- Poster
- Directed by: R. Krishnamoorthy
- Screenplay by: A. L. Narayanan (dialogues)
- Story by: K. D. Shorey
- Produced by: K. R. Gangadharan
- Starring: Sivaji Ganesan Sujatha Prabhu Jaishankar
- Cinematography: K. S. Prasad
- Music by: M. S. Viswanathan
- Production company: K. R. G. Film Circuit
- Release date: 14 January 1984;
- Country: India
- Language: Tamil

= Thiruppam =

Thiruppam is a 1984 Indian Tamil-language action film directed by R. Krishnamoorthy and produced by K. R. Gangadharan. The film stars Sivaji Ganesan, Sujatha, Prabhu and Jaishankar. A remake of the 1980 Hindi film Be-Reham, it was released on 14 January 1984.

== Plot ==

Sivaji is an on-hands, honest, brave IG of police while Prabhu is an upcoming inspector who aspires to be like Sivaji. Sivaji is now single but was once in love with singer Sujatha who left him and ran away with someone else. Ambika is a press reporter who haunts, taunts and fails trying to bait Sivaji and Prabhu eventually falling in love with the latter.

Sujatha is married to Vijayakumar who marries her only to make money off her. He tortures her otherwise which she bears. One day, accidentally, Sujatha meets Sivaji, and he learns that she had left him at the bequest of his father. He also learns that she has a daughter and that her husband tortures her. Her husband, after overhearing a little of their conversation, plans to blackmail Sivaji.

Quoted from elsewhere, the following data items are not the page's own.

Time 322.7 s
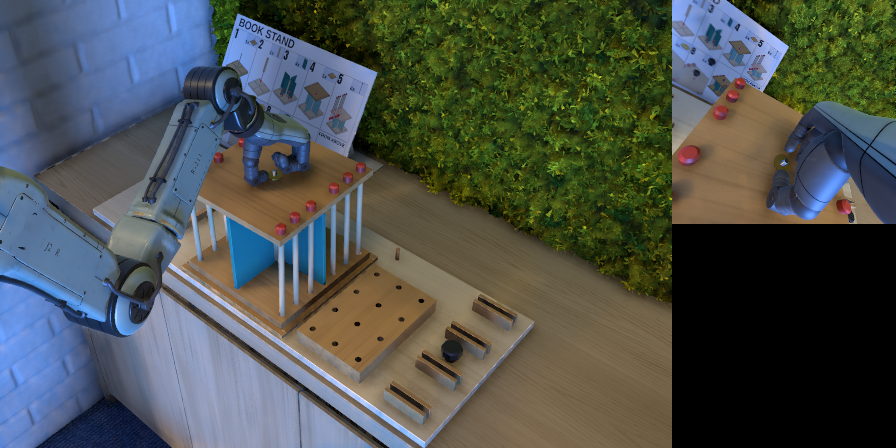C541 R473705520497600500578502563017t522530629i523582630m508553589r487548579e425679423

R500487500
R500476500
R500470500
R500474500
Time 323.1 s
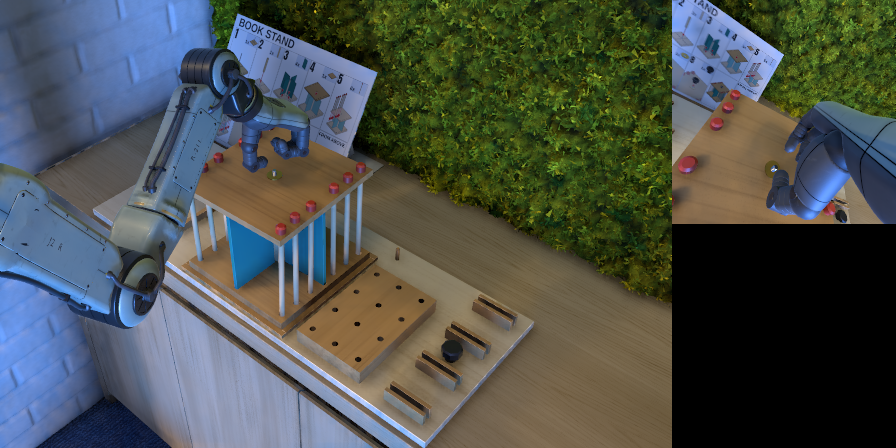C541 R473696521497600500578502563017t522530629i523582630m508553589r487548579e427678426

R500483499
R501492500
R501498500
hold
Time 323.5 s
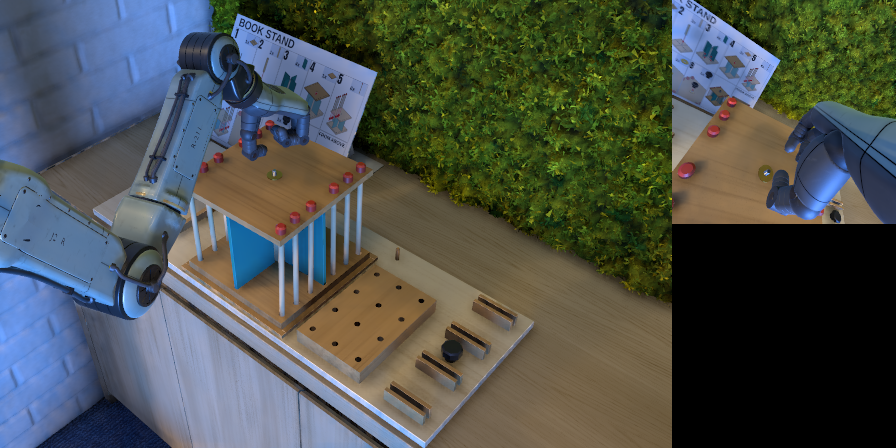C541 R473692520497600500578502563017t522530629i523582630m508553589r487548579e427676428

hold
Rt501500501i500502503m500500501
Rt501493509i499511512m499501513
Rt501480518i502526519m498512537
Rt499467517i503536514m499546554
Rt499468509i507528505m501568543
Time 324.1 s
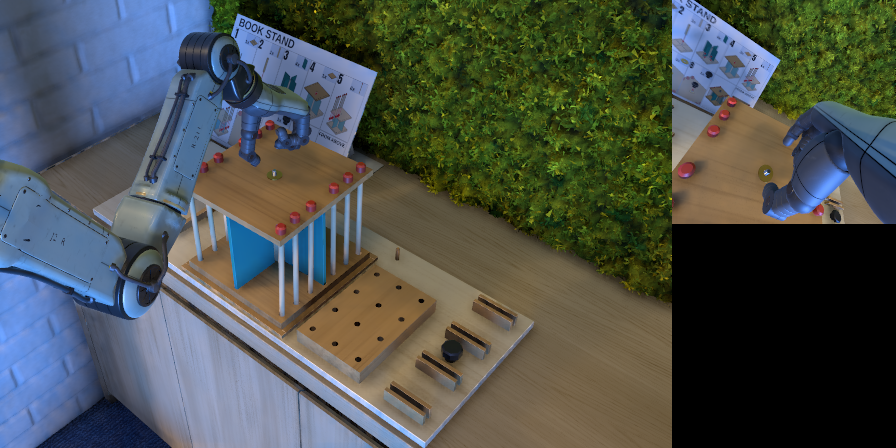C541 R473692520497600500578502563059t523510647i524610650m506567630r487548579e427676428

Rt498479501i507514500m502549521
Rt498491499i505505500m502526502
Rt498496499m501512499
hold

She, in rage, kills him in Sivaji's presence. This case becomes the focal point of confrontation between Sivaji, Prabhu and Ambika with Sujatha killing herself during interrogation.

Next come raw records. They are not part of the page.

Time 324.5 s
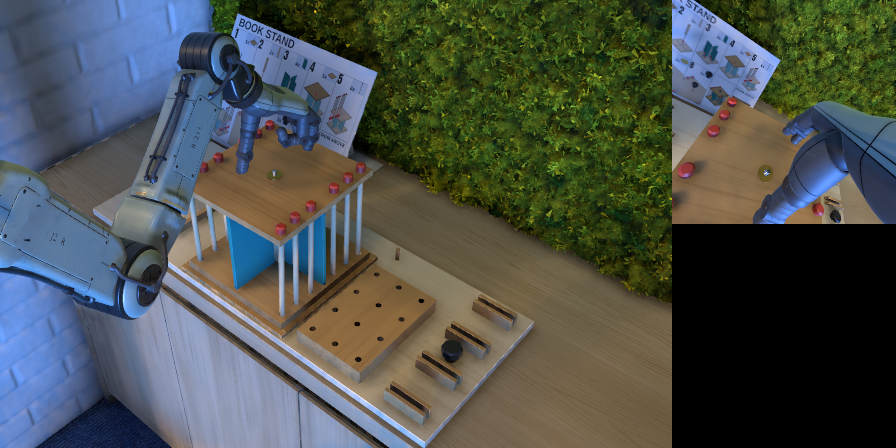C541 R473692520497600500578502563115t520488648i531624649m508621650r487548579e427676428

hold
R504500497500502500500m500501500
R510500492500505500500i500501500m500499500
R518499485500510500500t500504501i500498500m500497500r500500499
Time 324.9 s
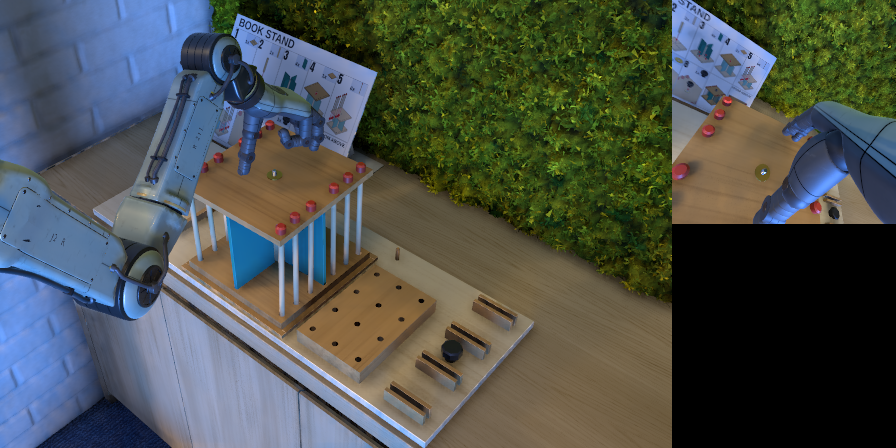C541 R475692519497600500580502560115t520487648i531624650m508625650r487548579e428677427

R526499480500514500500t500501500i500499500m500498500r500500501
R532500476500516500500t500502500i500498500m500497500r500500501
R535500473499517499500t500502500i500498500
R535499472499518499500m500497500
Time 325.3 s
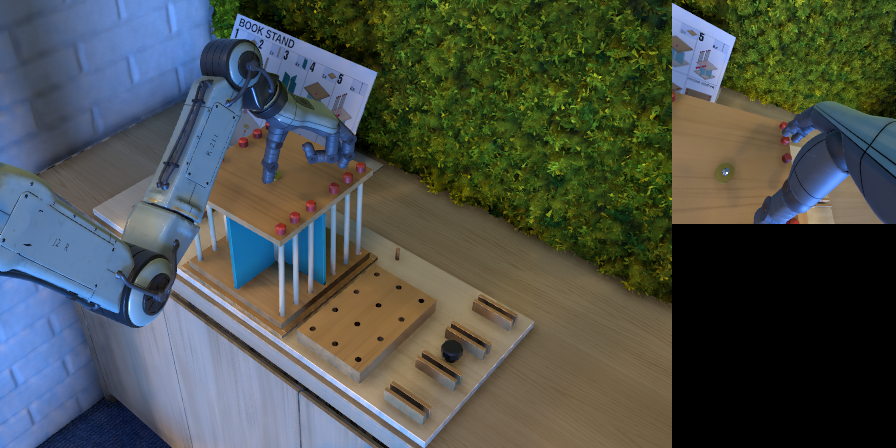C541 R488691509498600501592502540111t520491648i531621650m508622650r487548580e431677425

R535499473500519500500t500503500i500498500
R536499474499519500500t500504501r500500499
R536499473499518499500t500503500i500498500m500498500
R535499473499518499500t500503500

Sivaji works hard to hide his association with Sujatha so that he can arrange to help his daughter. In the end, Prabhu and Ambika corner Sivaji with evidence only to find out that he has cancer and has days to live, which is why he chose to spend those days helping the daughter rather than in prison. The two team up and catch a notorious gang with Sivaji dying in the process. Ambika and Prabhu adopt the daughter.

== Soundtrack ==
The music was composed by M. S. Viswanathan.

| Song | Singers |
|---|---|
| "Thangamagal Allithanthal" | S. P. Balasubrahmanyam, S. Janaki |
| "Enai Marandhu Paaduven" | T.M. Soundararajan |
| "En Sindamani En Soodamani" | Malaysia Vasudevan, S. Janaki |
| "Ragangal En Jeevithangal" | P. Susheela |

== Critical reception ==
Jayamanmadhan of Kalki praised the acting of Sivaji Ganesan. Balumani of Anna praised the acting, cinematography, dance, stunts and dialogues.